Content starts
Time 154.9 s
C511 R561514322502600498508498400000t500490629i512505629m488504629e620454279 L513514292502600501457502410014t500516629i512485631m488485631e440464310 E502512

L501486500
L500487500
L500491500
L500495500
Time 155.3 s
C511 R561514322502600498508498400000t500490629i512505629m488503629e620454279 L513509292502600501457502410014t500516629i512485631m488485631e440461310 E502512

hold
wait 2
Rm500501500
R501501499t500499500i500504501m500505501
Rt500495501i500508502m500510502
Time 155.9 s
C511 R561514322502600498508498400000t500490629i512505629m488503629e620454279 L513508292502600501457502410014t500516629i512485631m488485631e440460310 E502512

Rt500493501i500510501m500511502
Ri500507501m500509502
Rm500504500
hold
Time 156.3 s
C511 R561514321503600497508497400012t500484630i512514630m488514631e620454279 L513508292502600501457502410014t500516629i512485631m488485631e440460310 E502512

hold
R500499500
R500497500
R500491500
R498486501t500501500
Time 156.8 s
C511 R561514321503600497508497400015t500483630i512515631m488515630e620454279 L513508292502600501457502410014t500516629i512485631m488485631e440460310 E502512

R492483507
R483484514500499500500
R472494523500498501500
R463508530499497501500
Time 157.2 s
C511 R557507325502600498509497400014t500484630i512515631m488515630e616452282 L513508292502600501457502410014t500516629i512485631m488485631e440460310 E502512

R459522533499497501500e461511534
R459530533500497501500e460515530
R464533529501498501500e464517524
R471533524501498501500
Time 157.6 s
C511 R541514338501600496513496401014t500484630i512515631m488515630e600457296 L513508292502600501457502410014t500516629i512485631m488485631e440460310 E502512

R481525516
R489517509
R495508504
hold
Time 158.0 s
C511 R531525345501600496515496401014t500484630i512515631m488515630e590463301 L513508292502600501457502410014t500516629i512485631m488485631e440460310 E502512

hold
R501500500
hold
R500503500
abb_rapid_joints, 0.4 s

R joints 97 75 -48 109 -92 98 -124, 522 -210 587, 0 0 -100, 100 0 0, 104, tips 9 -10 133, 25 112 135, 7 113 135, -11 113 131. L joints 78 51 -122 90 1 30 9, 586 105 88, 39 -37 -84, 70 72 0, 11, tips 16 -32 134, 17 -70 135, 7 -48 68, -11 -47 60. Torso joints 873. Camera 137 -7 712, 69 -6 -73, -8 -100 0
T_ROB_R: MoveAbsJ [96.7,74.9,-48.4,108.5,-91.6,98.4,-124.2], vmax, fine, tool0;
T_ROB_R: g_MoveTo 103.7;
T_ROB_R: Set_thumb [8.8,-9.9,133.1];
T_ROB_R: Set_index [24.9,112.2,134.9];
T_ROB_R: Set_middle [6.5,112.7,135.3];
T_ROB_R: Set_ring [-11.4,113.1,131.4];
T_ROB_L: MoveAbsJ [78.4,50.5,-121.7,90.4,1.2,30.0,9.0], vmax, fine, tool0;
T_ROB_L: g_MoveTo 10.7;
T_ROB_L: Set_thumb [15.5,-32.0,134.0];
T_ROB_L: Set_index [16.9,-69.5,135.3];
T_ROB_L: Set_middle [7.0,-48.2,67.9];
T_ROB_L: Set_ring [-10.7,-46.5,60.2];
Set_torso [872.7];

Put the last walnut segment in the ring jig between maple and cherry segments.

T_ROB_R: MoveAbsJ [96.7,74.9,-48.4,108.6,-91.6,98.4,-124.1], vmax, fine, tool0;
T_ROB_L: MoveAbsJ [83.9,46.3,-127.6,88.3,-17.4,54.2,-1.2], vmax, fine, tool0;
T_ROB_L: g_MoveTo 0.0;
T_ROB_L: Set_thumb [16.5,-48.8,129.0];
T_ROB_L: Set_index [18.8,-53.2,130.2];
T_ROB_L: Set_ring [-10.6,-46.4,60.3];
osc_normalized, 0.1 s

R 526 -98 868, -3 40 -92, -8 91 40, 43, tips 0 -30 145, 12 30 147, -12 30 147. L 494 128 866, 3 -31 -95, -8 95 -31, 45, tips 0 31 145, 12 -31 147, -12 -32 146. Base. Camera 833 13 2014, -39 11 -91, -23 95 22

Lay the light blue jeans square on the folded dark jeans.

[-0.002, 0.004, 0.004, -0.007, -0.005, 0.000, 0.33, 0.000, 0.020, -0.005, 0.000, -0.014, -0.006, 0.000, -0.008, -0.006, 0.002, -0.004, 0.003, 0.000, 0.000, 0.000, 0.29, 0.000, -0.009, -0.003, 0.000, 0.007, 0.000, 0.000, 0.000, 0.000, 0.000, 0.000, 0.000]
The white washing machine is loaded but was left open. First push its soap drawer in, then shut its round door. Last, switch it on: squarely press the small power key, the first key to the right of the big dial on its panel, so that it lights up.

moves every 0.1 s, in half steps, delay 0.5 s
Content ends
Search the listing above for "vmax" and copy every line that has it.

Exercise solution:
T_ROB_R: MoveAbsJ [96.7,74.9,-48.4,108.5,-91.6,98.4,-124.2], vmax, fine, tool0;
T_ROB_L: MoveAbsJ [78.4,50.5,-121.7,90.4,1.2,30.0,9.0], vmax, fine, tool0;
T_ROB_R: MoveAbsJ [96.7,74.9,-48.4,108.6,-91.6,98.4,-124.1], vmax, fine, tool0;
T_ROB_L: MoveAbsJ [83.9,46.3,-127.6,88.3,-17.4,54.2,-1.2], vmax, fine, tool0;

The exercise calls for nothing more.